Lined up near the top of the screen on the numbers on this play, watch as Shenault hits the breaks to come back to the football, makes the reception, bounces off a defender, and accelerates down the field:

While Keenan Allen's the borderline superstar and former first-round pick Mike Williams emerged down the stretch in 2018, Tyrell Williams was a steady and important aspect of the Chargers' passing game last season. He averaged a gigantic 10 yards per target and just under 16 yards per catch. 

With Williams gone, Los Angeles is left with Travis Benjamin to fill that role, and while he has the speed to do so to a certain degree in 2019, he's coming off a 12-catch, 186-yard season last year, and he'll be 31 in 2020. The Chargers are probably going to want to add another receiver to squeeze as much out of the end of the Philip Rivers era. 

Shenault would fit perfectly in Los Angeles.

Oakland Raiders

Biggest need: Linebacker

The fit: Alabama LB Dylan Moses

Moses showed signs of his massive potential as a true freshman then became the best linebacker on Alabama's defense in 2018. His athleticism pops in every game, and in true Crimson Tide linebacker form, he consistently lays the lumber. 

Moses had 86 tackles, 10 tackles for loss and 3.5 tackles for loss last season. He's more impactful against the run right now but undoubtedly has the movement ability to eventually thrive in coverage with more experience.

While he wasn't blocked on this tackle for loss against Tennessee, it's meant to highlight his explosiveness, smoothness when changing direction, and closing speed:

Jon Gruden and Mike Mayock have done an admirable job addressing Oakland's myriad of needs this offseason but the linebacker spot was a patchwork job, with veterans Brandon Marshall and Vontaze Burfict signed to one-year deals. Behind those two are Tahir Whitehead, a full-time player last season who was more of a liability than an asset, and youngsters Marquel Lee and Jason Cabinda.

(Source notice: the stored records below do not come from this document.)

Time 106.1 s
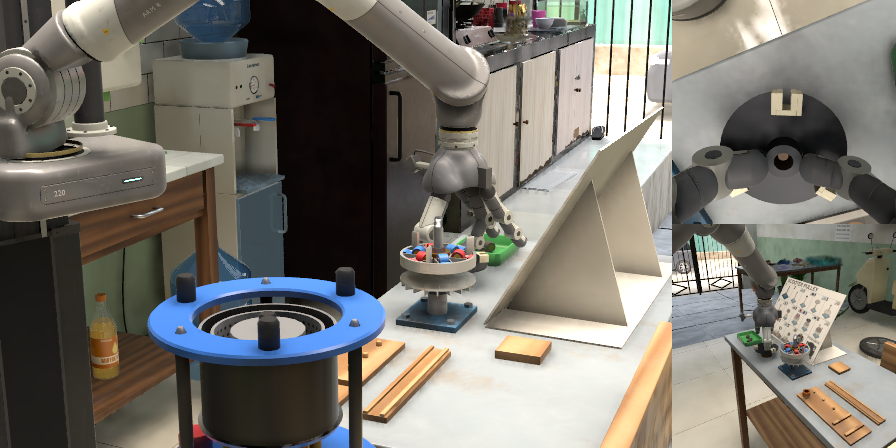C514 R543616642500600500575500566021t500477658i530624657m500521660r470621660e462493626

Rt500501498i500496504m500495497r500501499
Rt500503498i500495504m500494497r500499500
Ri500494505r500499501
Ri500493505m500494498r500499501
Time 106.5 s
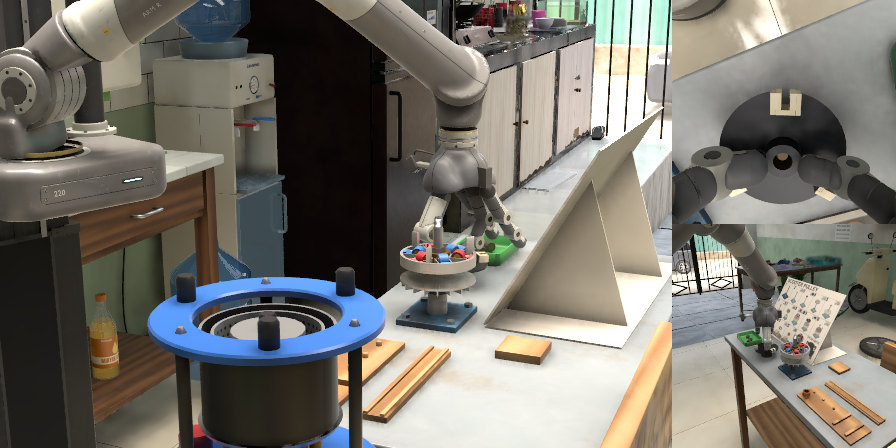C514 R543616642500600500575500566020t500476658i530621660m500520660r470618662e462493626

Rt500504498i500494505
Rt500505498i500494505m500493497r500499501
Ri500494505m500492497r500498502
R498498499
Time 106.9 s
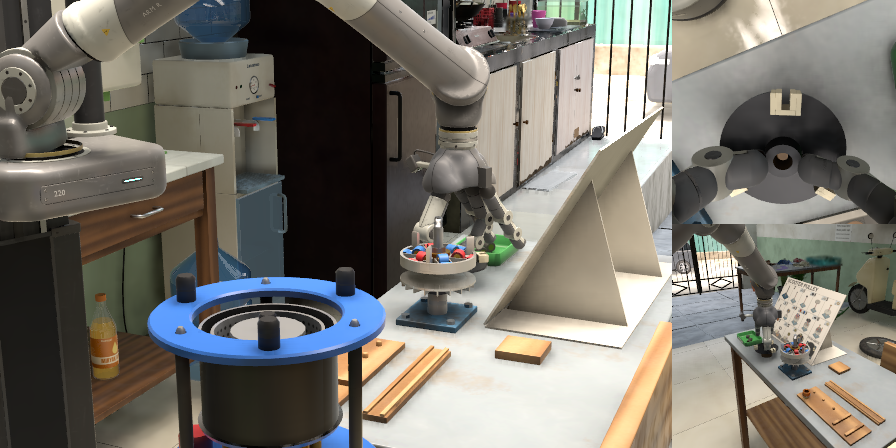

I actually liked Cabinda during the pre-draft process a year ago, and he flashed on 15.9 percent of the defensive snaps as a rookie. But chances are the Raiders will want a high-caliber talent at the linebacker spot as they head to Las Vegas. 

Denver Broncos

Biggest need: Safety

The fit: LSU S Grant Delpit

Delpit was the No. 9 safety recruit in the country in the class of 2017, per 247 Sports, and he's been the best young safety in college football since arriving in Baton Rouge. As a true freshman in 2017, he made 60 tackles, broke up eight passes, snagged a pick, and had 3.5 tackles for loss. Last season, Delpit upped all his figures. He had 74 tackles, five picks, 9.5 tackles for loss, three sacks, and nine pass breakups. Stat-sheet filler. 

A smart, aggressive blitzer and an above-average athlete for his 6-3, 203-pound frame, Deplit is best close to the line of scrimmage but can make plays on a regular basis at the short and intermediate levels in coverage and the occasional big play down the field.

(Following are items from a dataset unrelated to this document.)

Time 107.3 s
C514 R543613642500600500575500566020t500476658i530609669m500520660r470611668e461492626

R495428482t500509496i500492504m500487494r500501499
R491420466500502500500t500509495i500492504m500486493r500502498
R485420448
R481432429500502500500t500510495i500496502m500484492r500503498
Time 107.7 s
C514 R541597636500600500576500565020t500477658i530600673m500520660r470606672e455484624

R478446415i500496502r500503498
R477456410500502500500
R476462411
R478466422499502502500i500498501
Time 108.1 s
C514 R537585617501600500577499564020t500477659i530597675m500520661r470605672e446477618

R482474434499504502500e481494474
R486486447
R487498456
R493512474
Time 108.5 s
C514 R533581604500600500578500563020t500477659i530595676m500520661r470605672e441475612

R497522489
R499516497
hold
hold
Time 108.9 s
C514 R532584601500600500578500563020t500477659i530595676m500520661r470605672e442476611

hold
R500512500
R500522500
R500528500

For an illustration of his tremendous instincts, watch as Delpit -- aligned as the safety near the bottom of the screen -- reads the shallow crosser on this play against Arkansas then darts to the intended target to break up the pass:

Both starting safeties in Denver, Justin Simmons and Will Parks, are set to hit free agency in 2020, and after a strong start to his career, Simmons put on a lackluster performance in 2018. Parks is a quality player. 

The Broncos are severely lacking depth behind those two and with Simmons likely to hit the market after this season, unless he rebounds, they'll need another starter next to Parks. Delpit looks like a modern-day safety with cornerback-esque coverage skills and the assertive style of a linebacker.